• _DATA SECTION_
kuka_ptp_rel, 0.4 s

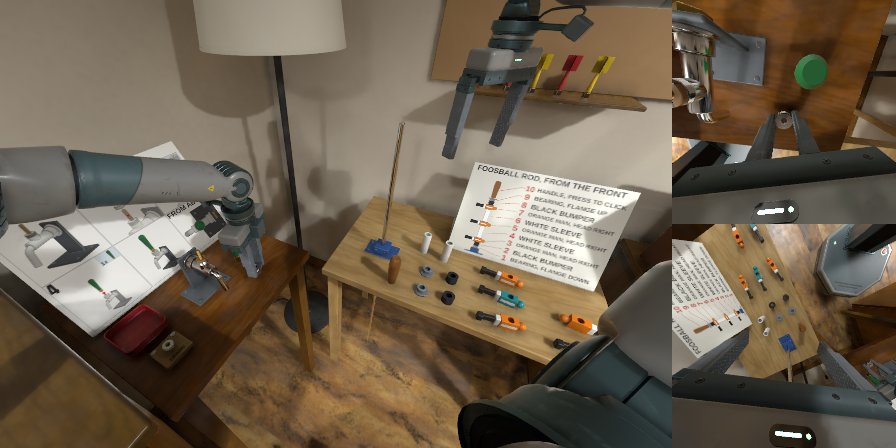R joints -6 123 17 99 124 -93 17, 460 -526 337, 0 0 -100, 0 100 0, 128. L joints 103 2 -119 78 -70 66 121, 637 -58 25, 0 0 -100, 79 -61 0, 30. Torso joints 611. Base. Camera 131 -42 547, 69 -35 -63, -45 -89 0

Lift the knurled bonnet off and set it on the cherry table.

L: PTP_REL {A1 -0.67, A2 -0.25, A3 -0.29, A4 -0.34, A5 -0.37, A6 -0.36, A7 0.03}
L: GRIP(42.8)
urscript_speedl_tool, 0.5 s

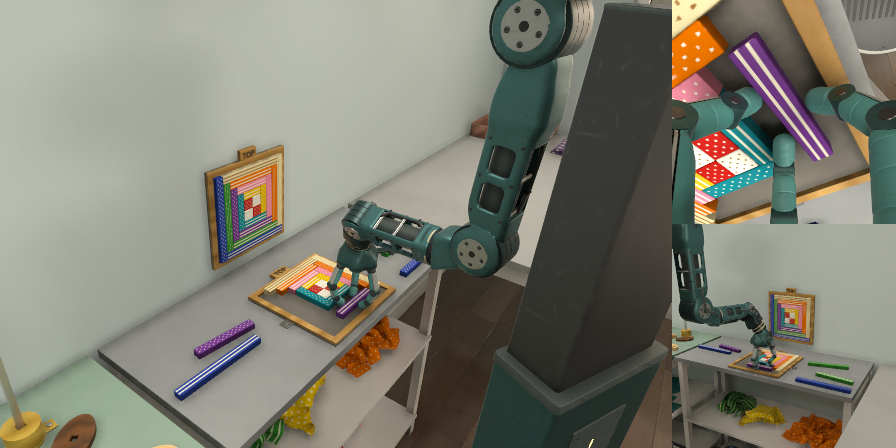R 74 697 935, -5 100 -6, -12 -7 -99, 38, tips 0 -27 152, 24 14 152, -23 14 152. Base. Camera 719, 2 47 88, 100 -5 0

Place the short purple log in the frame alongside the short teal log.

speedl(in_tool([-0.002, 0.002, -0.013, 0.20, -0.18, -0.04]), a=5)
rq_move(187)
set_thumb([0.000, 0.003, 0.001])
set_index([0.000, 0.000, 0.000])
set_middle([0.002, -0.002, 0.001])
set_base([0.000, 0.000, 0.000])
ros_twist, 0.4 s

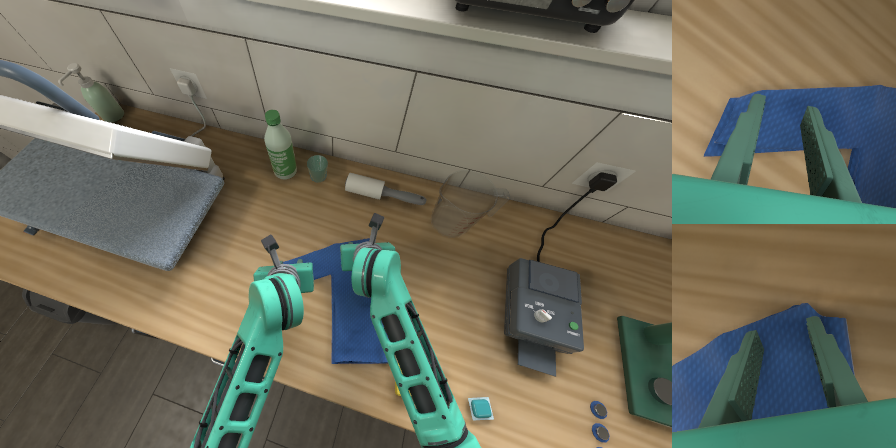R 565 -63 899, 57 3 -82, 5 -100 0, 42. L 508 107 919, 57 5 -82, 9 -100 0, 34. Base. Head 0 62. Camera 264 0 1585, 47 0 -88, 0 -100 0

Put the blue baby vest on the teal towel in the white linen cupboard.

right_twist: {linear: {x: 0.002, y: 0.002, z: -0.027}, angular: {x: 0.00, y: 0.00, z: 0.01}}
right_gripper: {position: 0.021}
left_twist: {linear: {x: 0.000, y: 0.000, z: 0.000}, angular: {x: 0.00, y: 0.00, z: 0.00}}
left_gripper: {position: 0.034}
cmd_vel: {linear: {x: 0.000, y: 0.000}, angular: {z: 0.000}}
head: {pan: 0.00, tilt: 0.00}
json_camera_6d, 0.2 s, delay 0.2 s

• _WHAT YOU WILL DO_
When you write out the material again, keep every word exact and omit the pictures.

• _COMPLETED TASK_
kuka_ptp_rel, 0.4 s

R joints -6 123 17 99 124 -93 17, 460 -526 337, 0 0 -100, 0 100 0, 128. L joints 103 2 -119 78 -70 66 121, 637 -58 25, 0 0 -100, 79 -61 0, 30. Torso joints 611. Base. Camera 131 -42 547, 69 -35 -63, -45 -89 0

Lift the knurled bonnet off and set it on the cherry table.

L: PTP_REL {A1 -0.67, A2 -0.25, A3 -0.29, A4 -0.34, A5 -0.37, A6 -0.36, A7 0.03}
L: GRIP(42.8)
urscript_speedl_tool, 0.5 s

R 74 697 935, -5 100 -6, -12 -7 -99, 38, tips 0 -27 152, 24 14 152, -23 14 152. Base. Camera 719, 2 47 88, 100 -5 0

Place the short purple log in the frame alongside the short teal log.

speedl(in_tool([-0.002, 0.002, -0.013, 0.20, -0.18, -0.04]), a=5)
rq_move(187)
set_thumb([0.000, 0.003, 0.001])
set_index([0.000, 0.000, 0.000])
set_middle([0.002, -0.002, 0.001])
set_base([0.000, 0.000, 0.000])
ros_twist, 0.4 s

R 565 -63 899, 57 3 -82, 5 -100 0, 42. L 508 107 919, 57 5 -82, 9 -100 0, 34. Base. Head 0 62. Camera 264 0 1585, 47 0 -88, 0 -100 0

Put the blue baby vest on the teal towel in the white linen cupboard.

right_twist: {linear: {x: 0.002, y: 0.002, z: -0.027}, angular: {x: 0.00, y: 0.00, z: 0.01}}
right_gripper: {position: 0.021}
left_twist: {linear: {x: 0.000, y: 0.000, z: 0.000}, angular: {x: 0.00, y: 0.00, z: 0.00}}
left_gripper: {position: 0.034}
cmd_vel: {linear: {x: 0.000, y: 0.000}, angular: {z: 0.000}}
head: {pan: 0.00, tilt: 0.00}
json_camera_6d, 0.2 s, delay 0.2 s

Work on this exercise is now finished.